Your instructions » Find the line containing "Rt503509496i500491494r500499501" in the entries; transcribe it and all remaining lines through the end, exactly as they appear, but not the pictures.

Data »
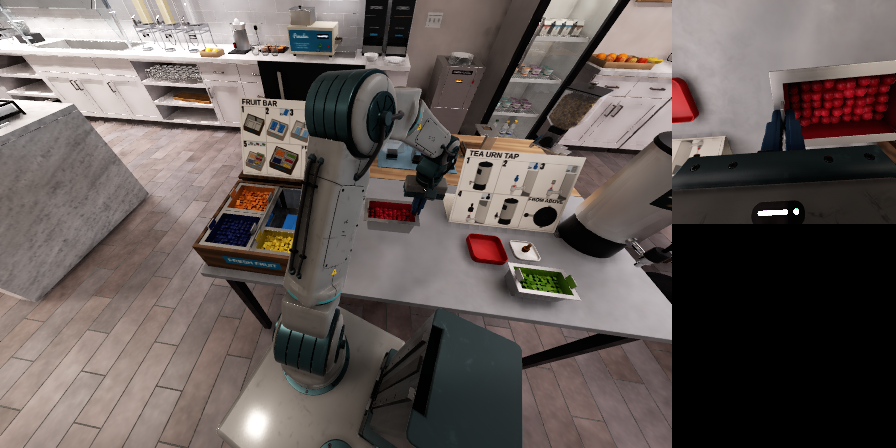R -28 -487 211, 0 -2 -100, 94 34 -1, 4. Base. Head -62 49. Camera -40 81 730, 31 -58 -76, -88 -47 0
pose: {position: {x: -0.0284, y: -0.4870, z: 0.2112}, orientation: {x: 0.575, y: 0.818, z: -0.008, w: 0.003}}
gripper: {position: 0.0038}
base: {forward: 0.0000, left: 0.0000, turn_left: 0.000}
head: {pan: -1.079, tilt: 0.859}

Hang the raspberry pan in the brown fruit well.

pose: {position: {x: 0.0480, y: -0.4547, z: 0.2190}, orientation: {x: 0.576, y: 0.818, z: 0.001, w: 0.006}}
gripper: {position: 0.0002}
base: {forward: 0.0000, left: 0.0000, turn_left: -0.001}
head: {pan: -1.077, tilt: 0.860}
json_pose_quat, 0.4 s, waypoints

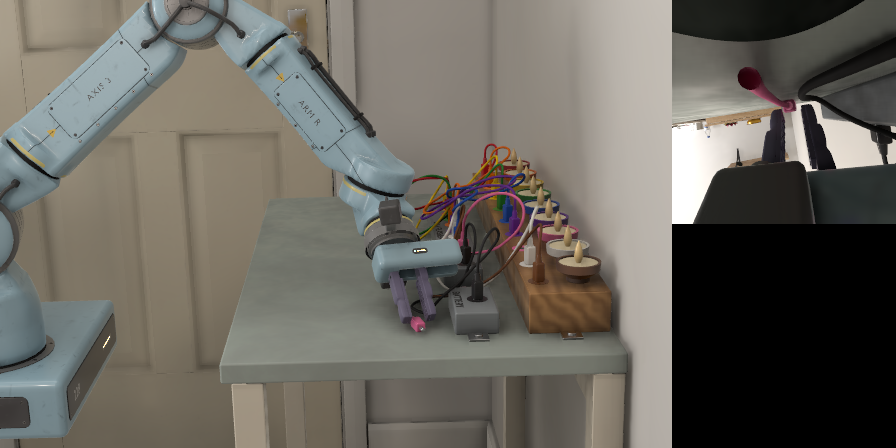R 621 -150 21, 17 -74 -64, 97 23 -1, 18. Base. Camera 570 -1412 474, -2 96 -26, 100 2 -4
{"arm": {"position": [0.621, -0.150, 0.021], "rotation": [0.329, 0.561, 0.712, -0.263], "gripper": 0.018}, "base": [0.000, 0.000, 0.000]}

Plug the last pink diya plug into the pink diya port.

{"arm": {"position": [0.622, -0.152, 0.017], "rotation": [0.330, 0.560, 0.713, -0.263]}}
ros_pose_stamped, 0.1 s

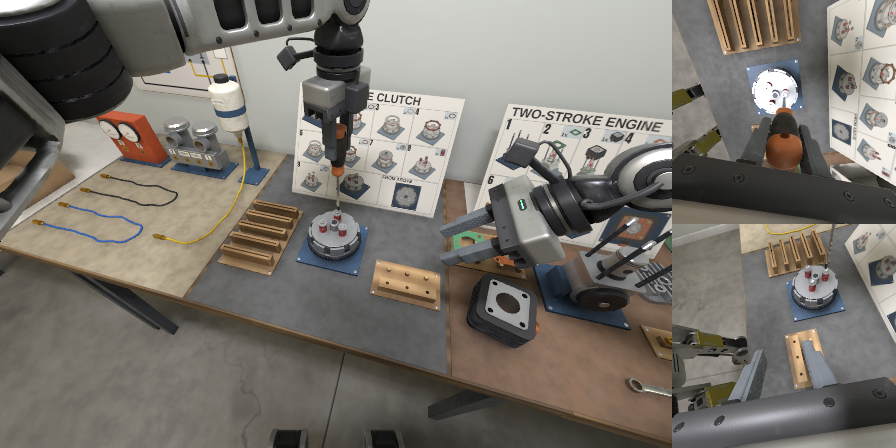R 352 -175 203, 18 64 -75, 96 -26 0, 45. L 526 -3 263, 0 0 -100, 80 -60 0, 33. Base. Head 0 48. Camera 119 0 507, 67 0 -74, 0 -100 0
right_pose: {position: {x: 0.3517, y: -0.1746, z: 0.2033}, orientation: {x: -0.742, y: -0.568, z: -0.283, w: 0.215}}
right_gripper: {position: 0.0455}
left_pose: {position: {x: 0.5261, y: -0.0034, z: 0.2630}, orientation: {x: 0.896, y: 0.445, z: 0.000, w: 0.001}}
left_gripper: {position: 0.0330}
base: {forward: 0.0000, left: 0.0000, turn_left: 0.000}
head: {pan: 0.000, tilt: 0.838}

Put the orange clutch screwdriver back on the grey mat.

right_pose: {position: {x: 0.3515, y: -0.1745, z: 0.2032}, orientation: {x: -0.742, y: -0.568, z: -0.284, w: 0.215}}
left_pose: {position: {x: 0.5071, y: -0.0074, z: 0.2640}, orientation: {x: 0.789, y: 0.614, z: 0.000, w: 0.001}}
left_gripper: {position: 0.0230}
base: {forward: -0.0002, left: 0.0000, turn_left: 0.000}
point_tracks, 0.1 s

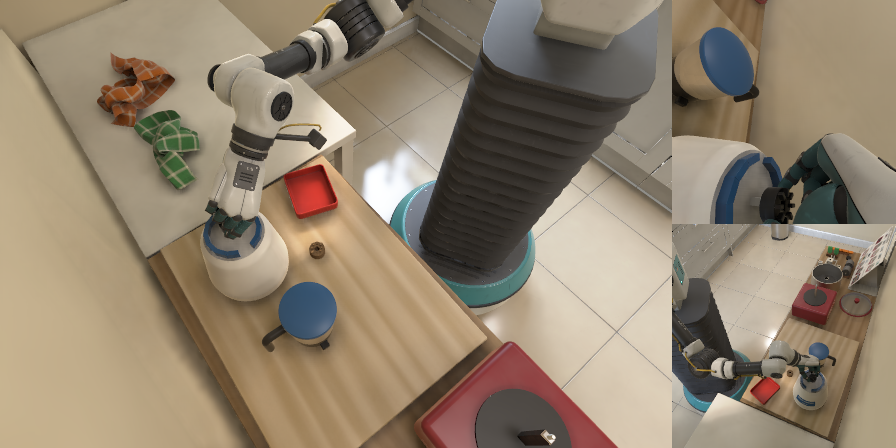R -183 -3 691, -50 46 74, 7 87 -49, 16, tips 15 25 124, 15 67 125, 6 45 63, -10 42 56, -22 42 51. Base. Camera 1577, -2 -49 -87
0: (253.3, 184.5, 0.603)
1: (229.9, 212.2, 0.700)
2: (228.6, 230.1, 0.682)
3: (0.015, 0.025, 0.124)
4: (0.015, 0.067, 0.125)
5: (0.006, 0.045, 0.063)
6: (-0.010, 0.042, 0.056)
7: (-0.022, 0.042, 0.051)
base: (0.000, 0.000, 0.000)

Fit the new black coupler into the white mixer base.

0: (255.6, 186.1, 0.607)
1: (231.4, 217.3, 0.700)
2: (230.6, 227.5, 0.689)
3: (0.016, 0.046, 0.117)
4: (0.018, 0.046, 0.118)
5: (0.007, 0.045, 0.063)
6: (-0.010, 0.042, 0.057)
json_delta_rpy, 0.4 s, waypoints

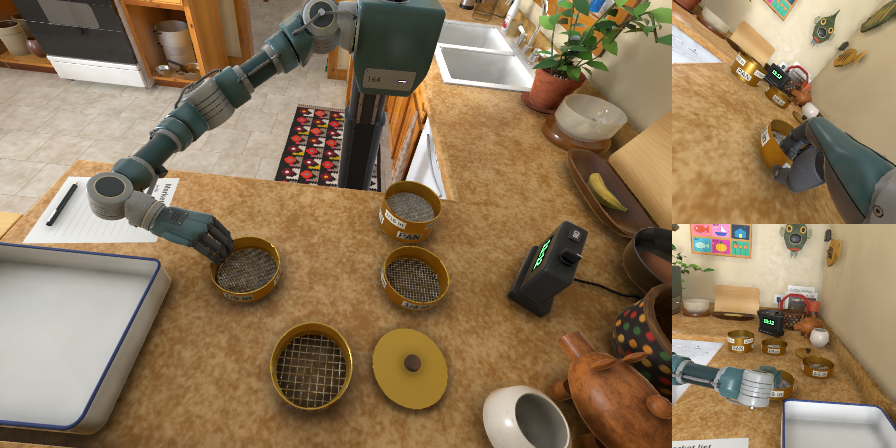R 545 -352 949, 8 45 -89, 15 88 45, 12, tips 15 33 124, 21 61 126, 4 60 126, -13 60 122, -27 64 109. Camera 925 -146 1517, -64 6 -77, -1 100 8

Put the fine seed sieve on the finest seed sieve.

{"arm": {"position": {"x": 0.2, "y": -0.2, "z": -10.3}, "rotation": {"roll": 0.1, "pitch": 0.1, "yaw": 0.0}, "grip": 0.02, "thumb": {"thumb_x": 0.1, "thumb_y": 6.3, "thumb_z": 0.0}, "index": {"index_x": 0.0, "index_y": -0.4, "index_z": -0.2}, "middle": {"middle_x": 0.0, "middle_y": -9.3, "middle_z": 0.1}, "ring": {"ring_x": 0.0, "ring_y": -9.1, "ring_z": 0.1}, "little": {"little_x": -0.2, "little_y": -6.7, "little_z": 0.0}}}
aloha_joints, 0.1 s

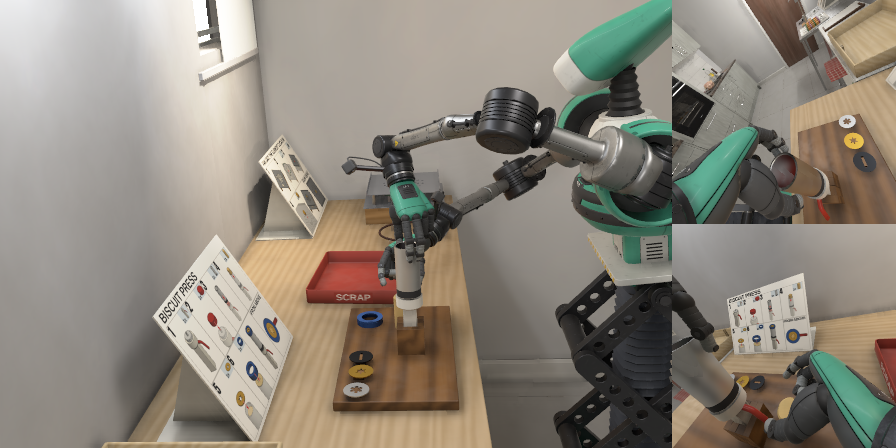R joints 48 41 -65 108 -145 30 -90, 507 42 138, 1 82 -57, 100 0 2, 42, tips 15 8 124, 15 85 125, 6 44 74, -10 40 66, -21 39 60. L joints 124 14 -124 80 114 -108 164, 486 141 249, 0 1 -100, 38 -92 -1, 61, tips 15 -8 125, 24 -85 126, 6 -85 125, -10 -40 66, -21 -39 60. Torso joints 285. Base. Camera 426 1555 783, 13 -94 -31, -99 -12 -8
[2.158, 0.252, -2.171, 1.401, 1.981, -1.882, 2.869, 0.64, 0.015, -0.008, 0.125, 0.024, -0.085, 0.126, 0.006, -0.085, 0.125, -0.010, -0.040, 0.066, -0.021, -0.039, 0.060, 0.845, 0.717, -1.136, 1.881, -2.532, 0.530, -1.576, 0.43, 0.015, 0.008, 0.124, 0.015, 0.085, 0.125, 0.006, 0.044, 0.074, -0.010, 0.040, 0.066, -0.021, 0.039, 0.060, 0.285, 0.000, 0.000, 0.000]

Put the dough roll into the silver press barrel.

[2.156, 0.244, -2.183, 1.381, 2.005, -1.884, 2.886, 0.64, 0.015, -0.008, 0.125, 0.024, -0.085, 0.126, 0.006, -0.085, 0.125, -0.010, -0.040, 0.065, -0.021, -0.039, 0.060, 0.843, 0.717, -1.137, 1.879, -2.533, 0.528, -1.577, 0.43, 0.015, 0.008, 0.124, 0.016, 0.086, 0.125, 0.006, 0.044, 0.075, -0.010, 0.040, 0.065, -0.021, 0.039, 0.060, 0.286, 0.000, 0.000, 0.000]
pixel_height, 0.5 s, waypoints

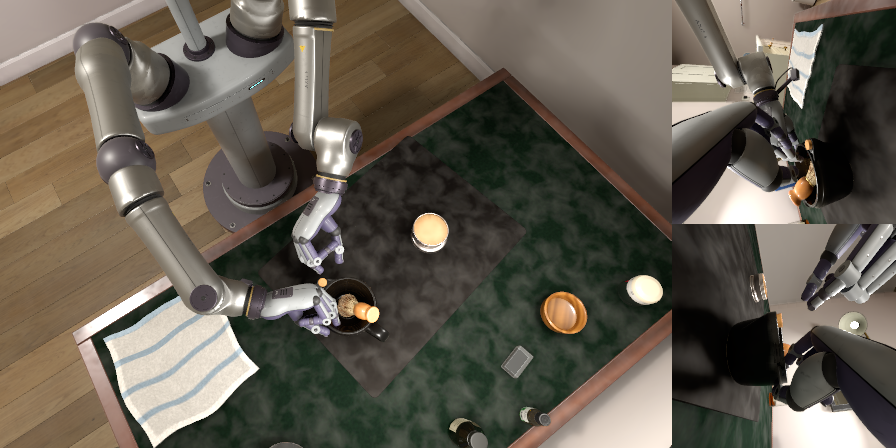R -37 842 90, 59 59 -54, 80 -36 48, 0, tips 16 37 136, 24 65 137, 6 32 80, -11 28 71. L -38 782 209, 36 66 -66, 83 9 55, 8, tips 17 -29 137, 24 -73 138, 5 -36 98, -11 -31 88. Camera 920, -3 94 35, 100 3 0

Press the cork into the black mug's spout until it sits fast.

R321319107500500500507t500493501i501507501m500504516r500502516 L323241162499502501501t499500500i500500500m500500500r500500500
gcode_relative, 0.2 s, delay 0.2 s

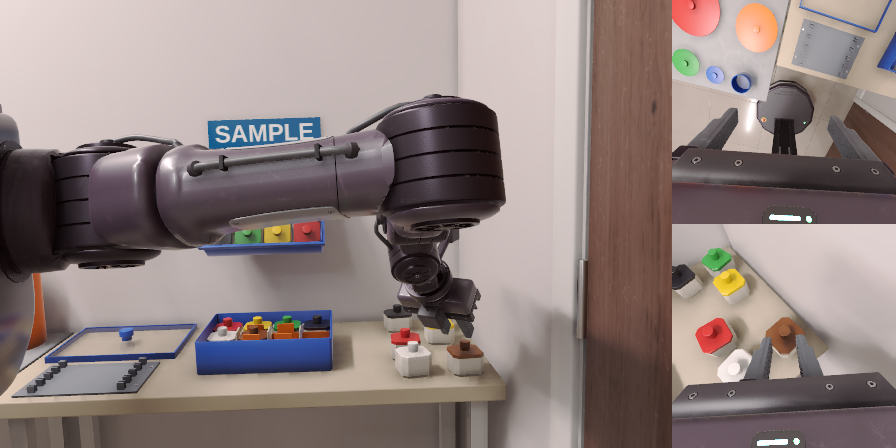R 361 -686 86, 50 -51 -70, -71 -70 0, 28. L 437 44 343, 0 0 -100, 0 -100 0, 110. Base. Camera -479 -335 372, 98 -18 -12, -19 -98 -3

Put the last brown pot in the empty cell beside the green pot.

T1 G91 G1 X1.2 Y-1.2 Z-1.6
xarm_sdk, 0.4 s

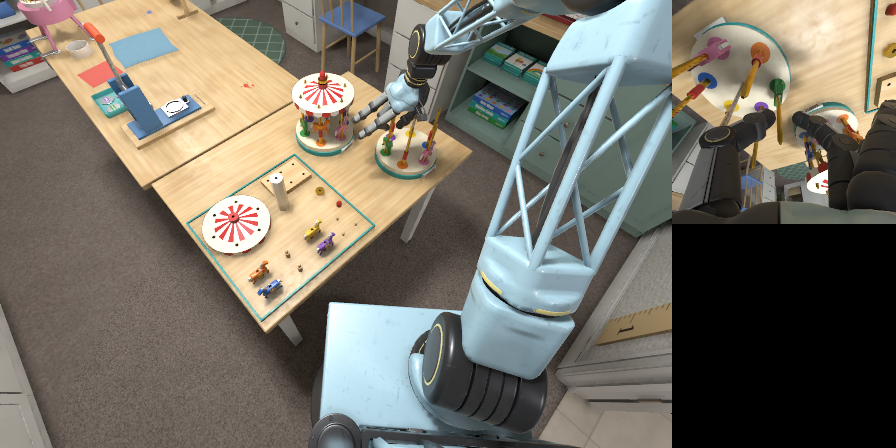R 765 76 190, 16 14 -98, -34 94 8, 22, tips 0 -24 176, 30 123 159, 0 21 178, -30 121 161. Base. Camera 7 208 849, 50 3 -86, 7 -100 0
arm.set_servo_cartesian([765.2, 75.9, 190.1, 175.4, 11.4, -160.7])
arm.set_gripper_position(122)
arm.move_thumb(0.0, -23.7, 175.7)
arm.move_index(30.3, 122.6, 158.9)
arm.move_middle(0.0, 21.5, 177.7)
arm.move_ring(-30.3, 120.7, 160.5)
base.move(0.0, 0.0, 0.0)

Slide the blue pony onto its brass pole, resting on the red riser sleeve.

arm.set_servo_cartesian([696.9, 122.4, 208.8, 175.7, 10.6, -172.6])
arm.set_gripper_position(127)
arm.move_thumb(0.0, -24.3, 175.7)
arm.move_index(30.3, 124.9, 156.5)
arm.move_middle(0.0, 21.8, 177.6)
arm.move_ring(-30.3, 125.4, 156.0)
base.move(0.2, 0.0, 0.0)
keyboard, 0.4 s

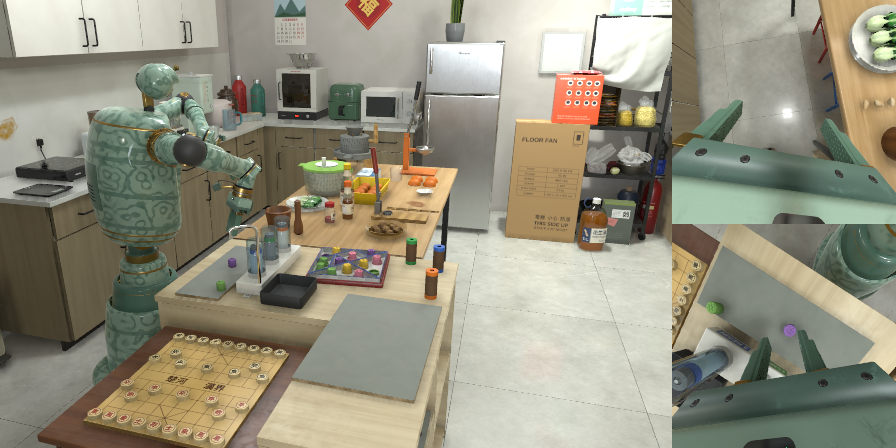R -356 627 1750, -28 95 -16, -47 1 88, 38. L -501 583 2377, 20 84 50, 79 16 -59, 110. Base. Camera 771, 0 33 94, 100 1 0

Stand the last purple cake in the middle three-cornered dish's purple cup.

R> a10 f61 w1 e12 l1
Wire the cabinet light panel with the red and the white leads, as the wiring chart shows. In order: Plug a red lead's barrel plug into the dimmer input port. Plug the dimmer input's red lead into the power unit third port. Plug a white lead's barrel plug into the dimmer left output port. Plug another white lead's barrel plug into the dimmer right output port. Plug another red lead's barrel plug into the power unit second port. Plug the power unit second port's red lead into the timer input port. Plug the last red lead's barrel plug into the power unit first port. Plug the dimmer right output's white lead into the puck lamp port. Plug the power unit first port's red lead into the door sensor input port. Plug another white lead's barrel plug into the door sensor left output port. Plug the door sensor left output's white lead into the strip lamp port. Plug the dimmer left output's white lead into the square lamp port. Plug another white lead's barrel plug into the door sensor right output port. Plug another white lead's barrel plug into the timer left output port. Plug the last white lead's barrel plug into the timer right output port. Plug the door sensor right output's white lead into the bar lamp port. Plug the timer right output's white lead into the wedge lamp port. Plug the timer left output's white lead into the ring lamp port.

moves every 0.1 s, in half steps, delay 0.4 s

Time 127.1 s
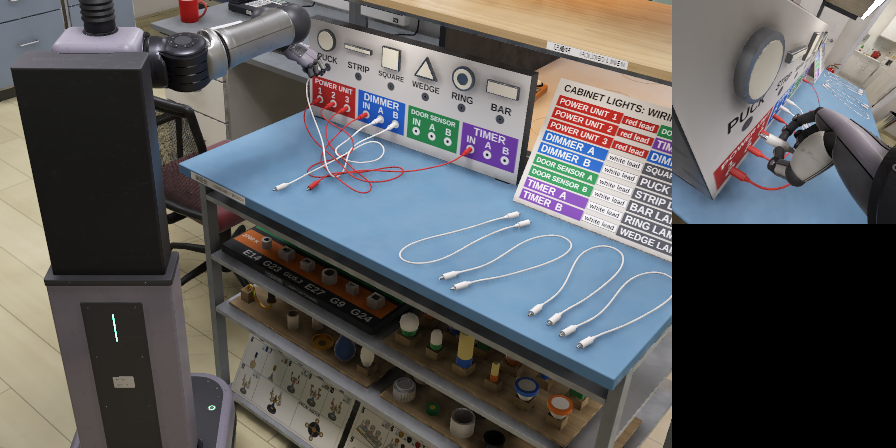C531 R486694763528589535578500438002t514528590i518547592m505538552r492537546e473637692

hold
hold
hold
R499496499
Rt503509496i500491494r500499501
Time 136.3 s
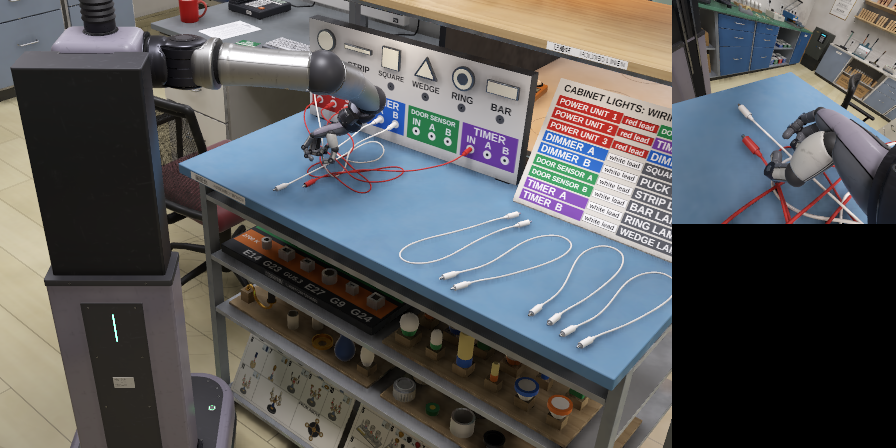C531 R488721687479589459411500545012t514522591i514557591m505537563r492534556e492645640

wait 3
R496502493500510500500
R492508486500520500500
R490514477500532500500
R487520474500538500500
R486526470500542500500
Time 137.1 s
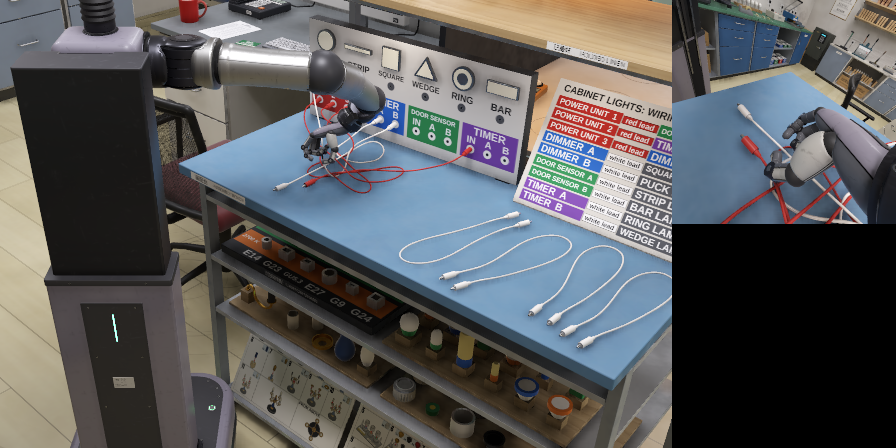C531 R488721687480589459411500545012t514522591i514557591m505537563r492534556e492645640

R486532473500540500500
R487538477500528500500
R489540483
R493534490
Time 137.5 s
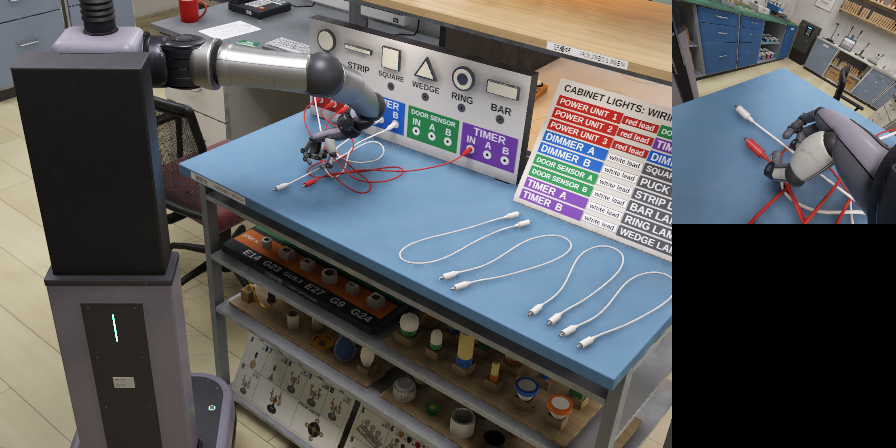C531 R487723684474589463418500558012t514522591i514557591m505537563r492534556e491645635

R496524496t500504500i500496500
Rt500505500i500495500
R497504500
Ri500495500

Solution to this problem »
Rt503509496i500491494r500499501
Time 136.3 s
C531 R488721687479589459411500545012t514522591i514557591m505537563r492534556e492645640

wait 3
R496502493500510500500
R492508486500520500500
R490514477500532500500
R487520474500538500500
R486526470500542500500
Time 137.1 s
C531 R488721687480589459411500545012t514522591i514557591m505537563r492534556e492645640

R486532473500540500500
R487538477500528500500
R489540483
R493534490
Time 137.5 s
C531 R487723684474589463418500558012t514522591i514557591m505537563r492534556e491645635

R496524496t500504500i500496500
Rt500505500i500495500
R497504500
Ri500495500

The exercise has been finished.